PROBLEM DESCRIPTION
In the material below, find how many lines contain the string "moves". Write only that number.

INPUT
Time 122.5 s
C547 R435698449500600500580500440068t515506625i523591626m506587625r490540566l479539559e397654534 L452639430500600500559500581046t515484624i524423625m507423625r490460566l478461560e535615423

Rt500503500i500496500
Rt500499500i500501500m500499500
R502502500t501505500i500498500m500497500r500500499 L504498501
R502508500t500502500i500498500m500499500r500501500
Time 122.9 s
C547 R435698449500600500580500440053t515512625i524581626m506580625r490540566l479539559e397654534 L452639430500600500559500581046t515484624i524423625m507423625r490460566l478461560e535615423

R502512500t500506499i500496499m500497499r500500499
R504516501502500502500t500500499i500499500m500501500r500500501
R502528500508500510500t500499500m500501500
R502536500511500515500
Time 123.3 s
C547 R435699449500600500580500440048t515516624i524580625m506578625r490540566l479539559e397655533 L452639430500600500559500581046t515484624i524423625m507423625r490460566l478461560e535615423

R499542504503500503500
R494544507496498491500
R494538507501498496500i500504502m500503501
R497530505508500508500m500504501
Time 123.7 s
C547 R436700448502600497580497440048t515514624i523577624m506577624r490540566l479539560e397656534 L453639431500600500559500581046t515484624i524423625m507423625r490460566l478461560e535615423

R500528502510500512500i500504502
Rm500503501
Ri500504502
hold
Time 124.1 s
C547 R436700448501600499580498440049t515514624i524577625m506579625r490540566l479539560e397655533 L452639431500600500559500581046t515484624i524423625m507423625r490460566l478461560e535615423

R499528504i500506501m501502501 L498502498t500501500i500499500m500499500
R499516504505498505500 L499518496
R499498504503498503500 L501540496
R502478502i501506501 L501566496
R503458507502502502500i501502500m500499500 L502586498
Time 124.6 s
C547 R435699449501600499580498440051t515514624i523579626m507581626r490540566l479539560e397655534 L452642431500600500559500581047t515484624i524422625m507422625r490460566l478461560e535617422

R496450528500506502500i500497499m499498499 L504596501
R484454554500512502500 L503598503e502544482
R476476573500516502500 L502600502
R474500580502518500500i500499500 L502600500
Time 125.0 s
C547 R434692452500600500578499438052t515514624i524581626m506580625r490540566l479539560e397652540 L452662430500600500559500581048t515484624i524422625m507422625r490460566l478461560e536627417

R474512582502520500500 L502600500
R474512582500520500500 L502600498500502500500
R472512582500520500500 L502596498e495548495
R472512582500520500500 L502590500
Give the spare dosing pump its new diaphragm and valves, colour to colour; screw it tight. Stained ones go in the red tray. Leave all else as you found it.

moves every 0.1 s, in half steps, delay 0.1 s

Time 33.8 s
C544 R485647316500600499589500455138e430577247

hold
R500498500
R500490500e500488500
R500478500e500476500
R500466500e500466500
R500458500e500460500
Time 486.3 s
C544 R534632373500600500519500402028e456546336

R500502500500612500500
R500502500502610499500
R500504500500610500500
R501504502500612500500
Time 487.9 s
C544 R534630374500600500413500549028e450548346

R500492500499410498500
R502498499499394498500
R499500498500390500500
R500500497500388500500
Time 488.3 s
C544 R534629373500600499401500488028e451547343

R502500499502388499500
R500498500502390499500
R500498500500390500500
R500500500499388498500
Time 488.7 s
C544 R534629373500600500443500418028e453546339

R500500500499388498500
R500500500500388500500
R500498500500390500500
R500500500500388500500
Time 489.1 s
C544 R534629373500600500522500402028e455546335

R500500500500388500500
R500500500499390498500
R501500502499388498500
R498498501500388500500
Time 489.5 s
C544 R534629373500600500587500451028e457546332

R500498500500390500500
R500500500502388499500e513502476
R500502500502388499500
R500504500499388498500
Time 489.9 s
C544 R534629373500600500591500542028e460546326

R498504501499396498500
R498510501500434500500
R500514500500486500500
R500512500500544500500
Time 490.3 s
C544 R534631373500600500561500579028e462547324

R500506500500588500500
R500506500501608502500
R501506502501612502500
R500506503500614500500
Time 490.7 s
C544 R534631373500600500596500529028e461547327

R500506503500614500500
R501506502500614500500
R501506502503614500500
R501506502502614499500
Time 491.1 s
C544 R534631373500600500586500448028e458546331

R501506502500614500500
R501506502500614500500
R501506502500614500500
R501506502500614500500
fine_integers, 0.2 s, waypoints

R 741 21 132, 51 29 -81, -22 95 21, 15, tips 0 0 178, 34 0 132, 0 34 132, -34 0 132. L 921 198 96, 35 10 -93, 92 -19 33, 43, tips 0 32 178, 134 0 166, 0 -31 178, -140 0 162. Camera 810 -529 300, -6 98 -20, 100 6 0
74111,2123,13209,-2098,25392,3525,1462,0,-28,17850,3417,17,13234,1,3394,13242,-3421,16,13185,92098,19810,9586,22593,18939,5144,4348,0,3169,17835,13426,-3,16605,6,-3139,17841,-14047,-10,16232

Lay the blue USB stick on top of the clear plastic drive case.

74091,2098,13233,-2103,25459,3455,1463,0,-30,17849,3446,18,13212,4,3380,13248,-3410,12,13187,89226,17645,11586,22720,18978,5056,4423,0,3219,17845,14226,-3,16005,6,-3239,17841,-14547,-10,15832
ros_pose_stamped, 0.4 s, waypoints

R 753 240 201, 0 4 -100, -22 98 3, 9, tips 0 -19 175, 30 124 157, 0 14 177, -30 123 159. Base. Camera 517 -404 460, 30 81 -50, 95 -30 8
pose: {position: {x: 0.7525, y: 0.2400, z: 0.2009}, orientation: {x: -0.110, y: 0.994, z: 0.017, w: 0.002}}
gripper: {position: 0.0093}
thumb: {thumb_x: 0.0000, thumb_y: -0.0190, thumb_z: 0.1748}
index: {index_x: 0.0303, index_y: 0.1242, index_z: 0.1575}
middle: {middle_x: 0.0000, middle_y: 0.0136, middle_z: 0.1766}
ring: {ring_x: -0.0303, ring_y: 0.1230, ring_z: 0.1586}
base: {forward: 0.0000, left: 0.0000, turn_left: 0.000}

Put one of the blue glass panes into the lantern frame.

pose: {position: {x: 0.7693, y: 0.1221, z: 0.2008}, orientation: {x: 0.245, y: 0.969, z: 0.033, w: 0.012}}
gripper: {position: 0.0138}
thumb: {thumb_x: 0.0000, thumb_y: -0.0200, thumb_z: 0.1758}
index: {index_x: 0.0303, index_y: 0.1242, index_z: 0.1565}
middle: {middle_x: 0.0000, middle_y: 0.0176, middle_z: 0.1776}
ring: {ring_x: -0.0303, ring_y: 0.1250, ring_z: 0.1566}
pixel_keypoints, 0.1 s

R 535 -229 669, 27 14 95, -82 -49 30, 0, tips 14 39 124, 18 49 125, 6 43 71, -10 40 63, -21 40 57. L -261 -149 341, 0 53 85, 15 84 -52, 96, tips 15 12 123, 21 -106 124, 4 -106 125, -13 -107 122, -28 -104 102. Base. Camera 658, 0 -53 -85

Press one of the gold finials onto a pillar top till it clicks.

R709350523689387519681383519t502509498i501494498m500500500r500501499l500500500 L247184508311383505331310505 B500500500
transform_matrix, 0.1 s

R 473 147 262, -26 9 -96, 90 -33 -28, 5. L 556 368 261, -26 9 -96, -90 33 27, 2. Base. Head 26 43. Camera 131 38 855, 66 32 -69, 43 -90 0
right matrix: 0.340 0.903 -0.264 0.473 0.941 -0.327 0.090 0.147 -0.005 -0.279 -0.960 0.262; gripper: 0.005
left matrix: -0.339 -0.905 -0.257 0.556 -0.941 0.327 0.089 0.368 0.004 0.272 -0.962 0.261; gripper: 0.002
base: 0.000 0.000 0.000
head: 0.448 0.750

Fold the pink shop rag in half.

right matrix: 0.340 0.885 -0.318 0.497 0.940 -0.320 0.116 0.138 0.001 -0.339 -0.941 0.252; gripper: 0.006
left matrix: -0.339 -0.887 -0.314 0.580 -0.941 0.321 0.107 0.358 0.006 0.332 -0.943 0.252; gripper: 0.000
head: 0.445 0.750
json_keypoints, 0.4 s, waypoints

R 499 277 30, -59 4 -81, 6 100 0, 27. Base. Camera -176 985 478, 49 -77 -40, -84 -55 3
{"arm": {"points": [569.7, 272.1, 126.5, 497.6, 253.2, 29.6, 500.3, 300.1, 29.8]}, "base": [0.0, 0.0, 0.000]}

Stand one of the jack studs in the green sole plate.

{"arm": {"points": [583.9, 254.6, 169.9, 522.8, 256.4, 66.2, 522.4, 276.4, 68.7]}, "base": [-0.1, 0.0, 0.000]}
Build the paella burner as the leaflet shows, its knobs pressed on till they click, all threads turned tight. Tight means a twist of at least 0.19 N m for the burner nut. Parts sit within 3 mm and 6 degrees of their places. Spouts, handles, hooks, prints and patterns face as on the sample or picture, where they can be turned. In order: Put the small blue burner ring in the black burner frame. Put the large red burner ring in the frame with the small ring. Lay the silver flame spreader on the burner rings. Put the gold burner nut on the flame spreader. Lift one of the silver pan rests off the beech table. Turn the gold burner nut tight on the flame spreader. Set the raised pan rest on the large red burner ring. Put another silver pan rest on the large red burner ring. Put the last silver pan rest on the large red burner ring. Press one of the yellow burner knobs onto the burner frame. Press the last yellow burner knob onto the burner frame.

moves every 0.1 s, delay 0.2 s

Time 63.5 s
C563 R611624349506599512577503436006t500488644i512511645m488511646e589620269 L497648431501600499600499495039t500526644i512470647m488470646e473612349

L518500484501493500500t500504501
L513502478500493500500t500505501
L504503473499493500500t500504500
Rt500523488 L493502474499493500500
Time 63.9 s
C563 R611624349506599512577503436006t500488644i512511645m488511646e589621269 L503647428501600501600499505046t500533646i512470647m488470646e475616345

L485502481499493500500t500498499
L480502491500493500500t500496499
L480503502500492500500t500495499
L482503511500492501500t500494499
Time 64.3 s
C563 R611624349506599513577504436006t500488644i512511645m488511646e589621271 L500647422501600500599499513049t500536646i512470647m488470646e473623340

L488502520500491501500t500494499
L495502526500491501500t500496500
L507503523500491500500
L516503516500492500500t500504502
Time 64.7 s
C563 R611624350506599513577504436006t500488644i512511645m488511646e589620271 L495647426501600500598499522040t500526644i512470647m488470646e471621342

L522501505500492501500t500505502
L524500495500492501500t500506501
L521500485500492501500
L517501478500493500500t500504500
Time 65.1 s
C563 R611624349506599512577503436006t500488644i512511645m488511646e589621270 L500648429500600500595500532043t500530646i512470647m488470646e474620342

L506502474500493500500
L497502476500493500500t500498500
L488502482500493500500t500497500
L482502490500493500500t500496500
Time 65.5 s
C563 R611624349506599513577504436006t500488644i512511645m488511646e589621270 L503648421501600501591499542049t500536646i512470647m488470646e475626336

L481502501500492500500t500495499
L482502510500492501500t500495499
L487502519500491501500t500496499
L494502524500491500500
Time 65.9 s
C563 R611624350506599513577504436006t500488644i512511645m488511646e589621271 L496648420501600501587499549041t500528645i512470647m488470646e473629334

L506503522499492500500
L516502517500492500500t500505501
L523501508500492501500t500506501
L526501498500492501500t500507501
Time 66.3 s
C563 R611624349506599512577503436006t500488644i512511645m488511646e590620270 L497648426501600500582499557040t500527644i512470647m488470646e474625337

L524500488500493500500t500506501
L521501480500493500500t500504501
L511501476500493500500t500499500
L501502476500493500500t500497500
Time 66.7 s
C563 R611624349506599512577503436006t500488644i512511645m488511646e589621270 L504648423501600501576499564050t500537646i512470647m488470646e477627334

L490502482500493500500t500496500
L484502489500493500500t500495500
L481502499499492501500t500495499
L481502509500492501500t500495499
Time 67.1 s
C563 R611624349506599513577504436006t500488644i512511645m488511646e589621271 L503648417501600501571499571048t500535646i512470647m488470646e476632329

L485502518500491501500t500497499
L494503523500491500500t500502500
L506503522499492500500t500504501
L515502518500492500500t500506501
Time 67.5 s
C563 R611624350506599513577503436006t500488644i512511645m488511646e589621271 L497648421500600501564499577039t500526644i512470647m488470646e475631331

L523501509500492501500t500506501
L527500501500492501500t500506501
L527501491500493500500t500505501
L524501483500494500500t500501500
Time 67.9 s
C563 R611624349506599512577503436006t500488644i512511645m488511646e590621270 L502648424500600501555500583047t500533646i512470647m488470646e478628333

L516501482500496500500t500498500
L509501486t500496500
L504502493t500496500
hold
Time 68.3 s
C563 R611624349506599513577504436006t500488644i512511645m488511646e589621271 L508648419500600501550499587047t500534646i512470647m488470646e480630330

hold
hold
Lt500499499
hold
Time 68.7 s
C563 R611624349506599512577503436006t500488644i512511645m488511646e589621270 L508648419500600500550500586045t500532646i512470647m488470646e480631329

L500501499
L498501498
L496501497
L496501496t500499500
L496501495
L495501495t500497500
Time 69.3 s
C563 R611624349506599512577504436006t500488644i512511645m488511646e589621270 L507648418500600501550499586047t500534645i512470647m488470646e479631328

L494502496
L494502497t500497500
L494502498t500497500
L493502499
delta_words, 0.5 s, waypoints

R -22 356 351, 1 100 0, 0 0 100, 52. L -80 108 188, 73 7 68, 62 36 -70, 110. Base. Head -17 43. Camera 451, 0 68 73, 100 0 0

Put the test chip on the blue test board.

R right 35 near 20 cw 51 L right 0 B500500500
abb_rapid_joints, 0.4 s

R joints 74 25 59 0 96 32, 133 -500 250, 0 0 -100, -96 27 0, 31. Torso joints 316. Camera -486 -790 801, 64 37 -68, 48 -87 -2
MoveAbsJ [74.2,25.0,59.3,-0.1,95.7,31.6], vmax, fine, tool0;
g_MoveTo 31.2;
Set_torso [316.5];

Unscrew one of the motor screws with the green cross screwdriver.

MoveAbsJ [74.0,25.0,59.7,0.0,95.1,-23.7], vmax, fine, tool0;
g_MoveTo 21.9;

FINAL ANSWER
2